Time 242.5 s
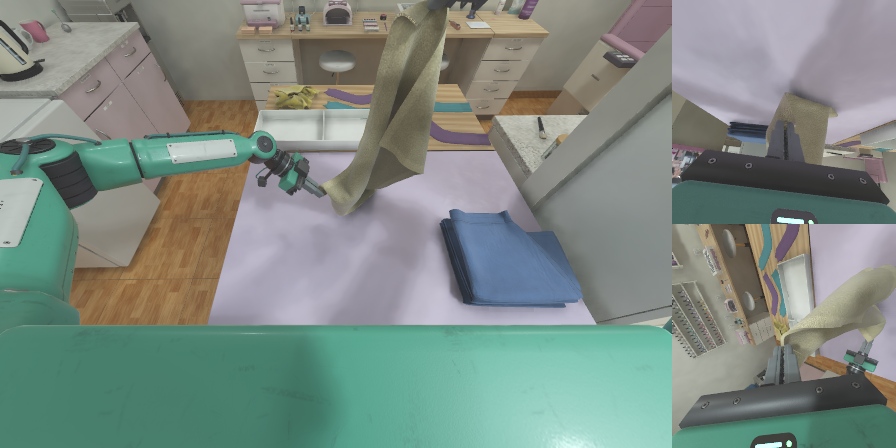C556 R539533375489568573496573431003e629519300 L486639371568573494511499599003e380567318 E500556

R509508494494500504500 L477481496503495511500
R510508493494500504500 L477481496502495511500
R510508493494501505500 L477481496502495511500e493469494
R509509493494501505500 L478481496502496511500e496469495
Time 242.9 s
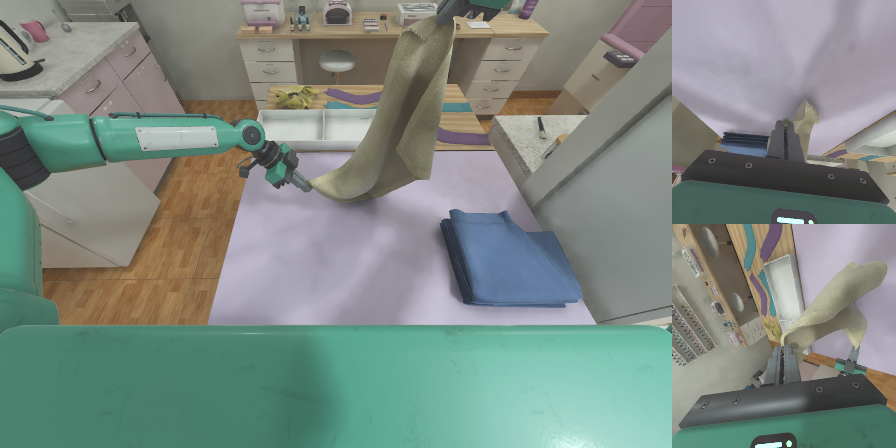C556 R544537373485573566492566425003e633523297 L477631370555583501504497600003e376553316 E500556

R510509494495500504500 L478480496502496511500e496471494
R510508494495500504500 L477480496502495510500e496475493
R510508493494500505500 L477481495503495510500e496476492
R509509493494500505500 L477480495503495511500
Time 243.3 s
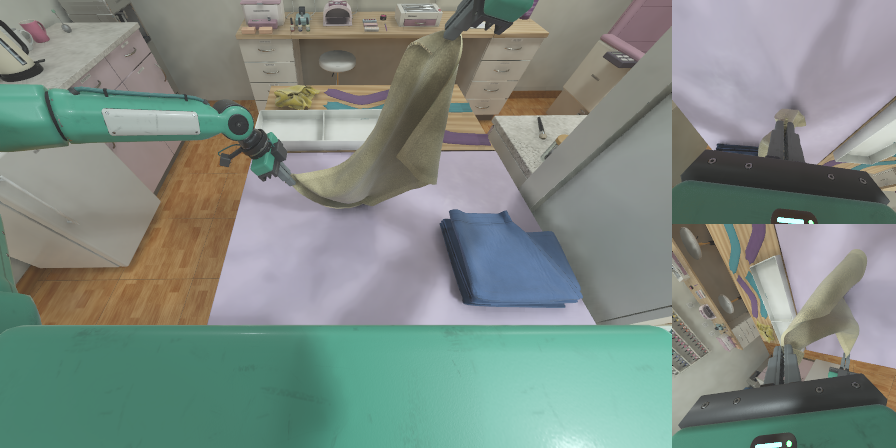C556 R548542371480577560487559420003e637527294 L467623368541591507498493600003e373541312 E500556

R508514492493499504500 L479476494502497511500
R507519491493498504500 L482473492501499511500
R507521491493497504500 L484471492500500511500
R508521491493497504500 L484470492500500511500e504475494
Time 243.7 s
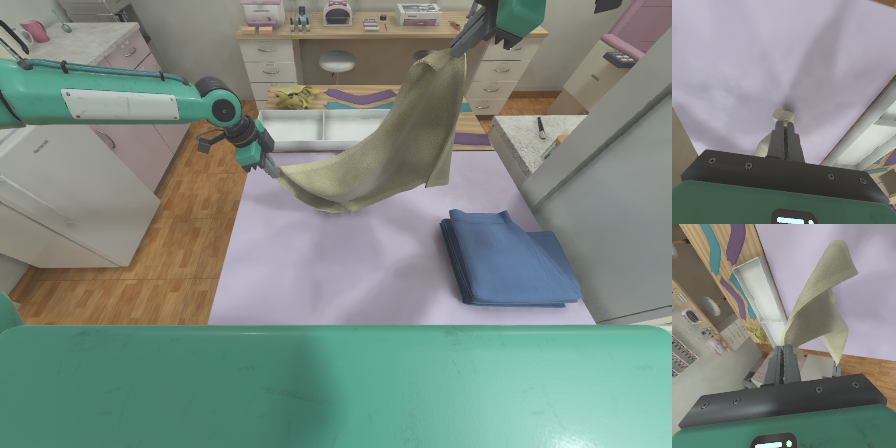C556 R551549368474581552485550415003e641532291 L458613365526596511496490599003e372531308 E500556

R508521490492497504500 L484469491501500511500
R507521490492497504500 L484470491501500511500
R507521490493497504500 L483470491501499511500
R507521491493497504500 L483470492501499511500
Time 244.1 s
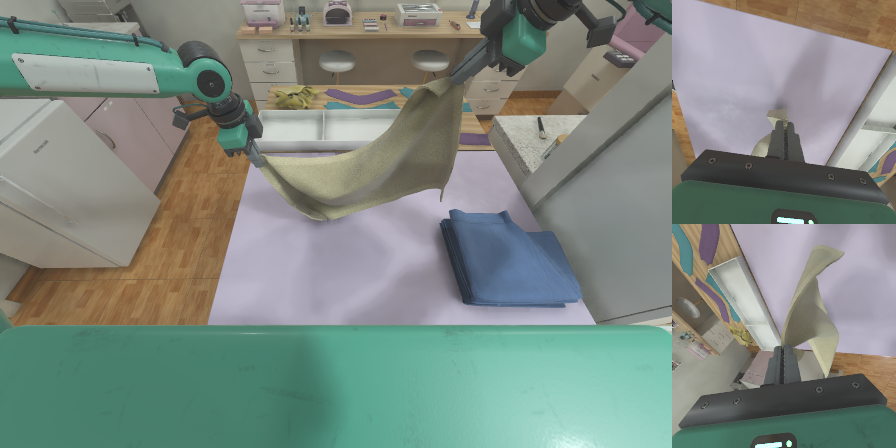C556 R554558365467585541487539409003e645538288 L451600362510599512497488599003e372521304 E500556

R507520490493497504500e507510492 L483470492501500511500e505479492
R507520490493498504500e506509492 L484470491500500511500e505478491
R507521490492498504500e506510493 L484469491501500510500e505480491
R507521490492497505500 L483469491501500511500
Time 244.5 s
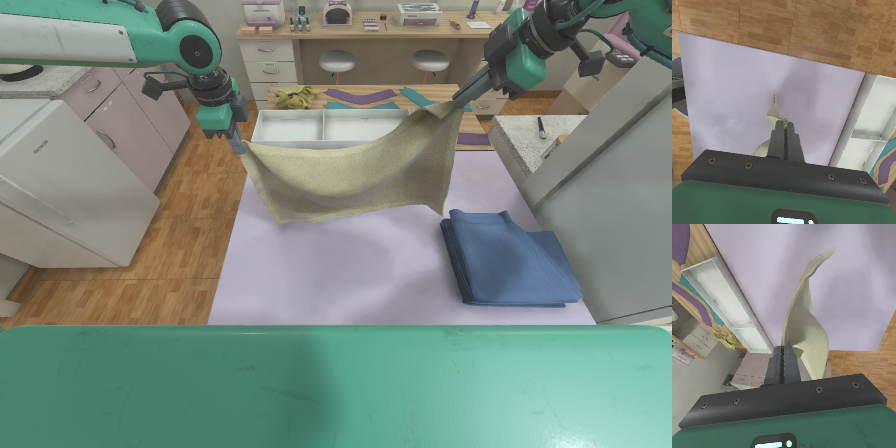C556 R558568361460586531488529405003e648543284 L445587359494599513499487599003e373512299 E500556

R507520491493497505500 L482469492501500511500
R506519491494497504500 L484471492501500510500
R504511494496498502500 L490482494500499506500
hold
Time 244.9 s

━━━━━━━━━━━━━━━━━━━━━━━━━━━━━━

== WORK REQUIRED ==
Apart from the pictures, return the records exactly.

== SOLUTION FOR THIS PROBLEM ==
Time 242.5 s
C556 R539533375489568573496573431003e629519300 L486639371568573494511499599003e380567318 E500556

R509508494494500504500 L477481496503495511500
R510508493494500504500 L477481496502495511500
R510508493494501505500 L477481496502495511500e493469494
R509509493494501505500 L478481496502496511500e496469495
Time 242.9 s
C556 R544537373485573566492566425003e633523297 L477631370555583501504497600003e376553316 E500556

R510509494495500504500 L478480496502496511500e496471494
R510508494495500504500 L477480496502495510500e496475493
R510508493494500505500 L477481495503495510500e496476492
R509509493494500505500 L477480495503495511500
Time 243.3 s
C556 R548542371480577560487559420003e637527294 L467623368541591507498493600003e373541312 E500556

R508514492493499504500 L479476494502497511500
R507519491493498504500 L482473492501499511500
R507521491493497504500 L484471492500500511500
R508521491493497504500 L484470492500500511500e504475494
Time 243.7 s
C556 R551549368474581552485550415003e641532291 L458613365526596511496490599003e372531308 E500556

R508521490492497504500 L484469491501500511500
R507521490492497504500 L484470491501500511500
R507521490493497504500 L483470491501499511500
R507521491493497504500 L483470492501499511500
Time 244.1 s
C556 R554558365467585541487539409003e645538288 L451600362510599512497488599003e372521304 E500556

R507520490493497504500e507510492 L483470492501500511500e505479492
R507520490493498504500e506509492 L484470491500500511500e505478491
R507521490492498504500e506510493 L484469491501500510500e505480491
R507521490492497505500 L483469491501500511500
Time 244.5 s
C556 R558568361460586531488529405003e648543284 L445587359494599513499487599003e373512299 E500556

R507520491493497505500 L482469492501500511500
R506519491494497504500 L484471492501500510500
R504511494496498502500 L490482494500499506500
hold
Time 244.9 s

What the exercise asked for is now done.